Ich zwang keinen unserer Leute hier zu sein, geschweige denn für uns zu arbeiten, sie waren alle freiwillig hier, aber trotzdem wollte ich nicht dafür verantwortlich sein, dass einer von ihnen ihr Leben ließ.

"Rafael? Es ist so weit." Johnny hatte sich mit ernster Miene in mein Blickfeld geschoben. Kurz nickte ich, warf meine Zigarette auf den Boden und stieg zusammen mit ihm, Milo und Luca in den SUV ein um zum endgültigen Treffpunkt zu fahren. Ich sah nachdenklich auf den Koffer zwischen meinen Beinen in dem ein Teil des Geldes war. Der Rest war im Kofferraum. Zwar hatte ich nicht vor auch nur einen Cent Santos zu überlassen aber falls alles schief ging wollte ich mit dem Geld zumindest Roxy und Cara aus der Schusslinie holen.
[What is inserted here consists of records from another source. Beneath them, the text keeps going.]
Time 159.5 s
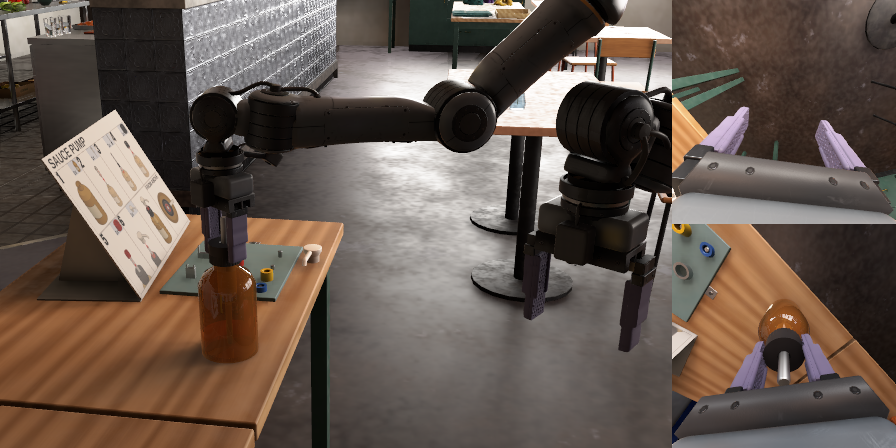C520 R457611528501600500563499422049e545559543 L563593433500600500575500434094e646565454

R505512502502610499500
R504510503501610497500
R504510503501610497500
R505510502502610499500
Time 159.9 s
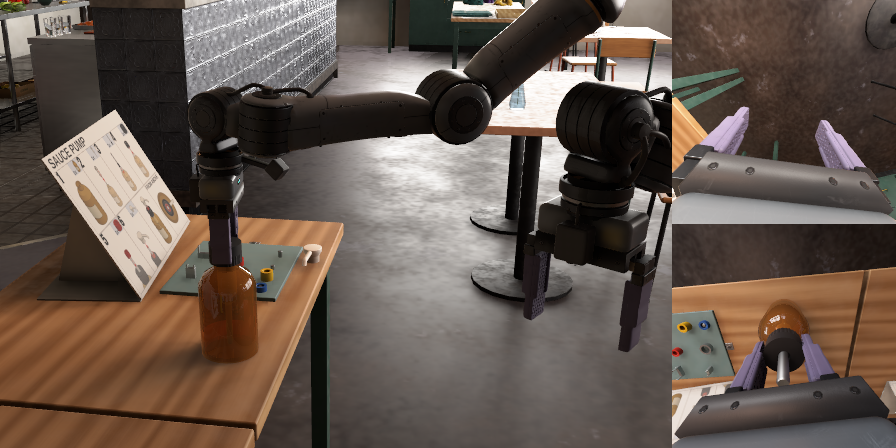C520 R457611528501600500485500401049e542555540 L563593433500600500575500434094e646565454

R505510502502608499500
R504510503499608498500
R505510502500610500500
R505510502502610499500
"Mach dir nicht so viele Gedanken was alles schief laufen könnte. Wir bekommen das schon hin, Rafa.", meinte Johnny und fuhr die letzten Meter bis zum Übergabeort.
Ich traute meinen Augen kaum als ich durch die Windschutzscheibe tatsächlich in das dreckig grinsende Gesicht von Santos sah. Ich hätte nicht erwartet ihn heute persönlich zu sehen.
Mit einer Laune die unglaublicherweise noch schlechter war als noch vor wenigen Sekunden stieg ich aus und ging mit dem Koffer und dem Wissen, dass meine Waffe nur ein Handgriff entfernt war, einige Schritte auf Santos zu. Meine Jungs waren dicht hinter mir und der Rest unserer Männer wartete nur auf ein Zeichen von uns um einzugreifen.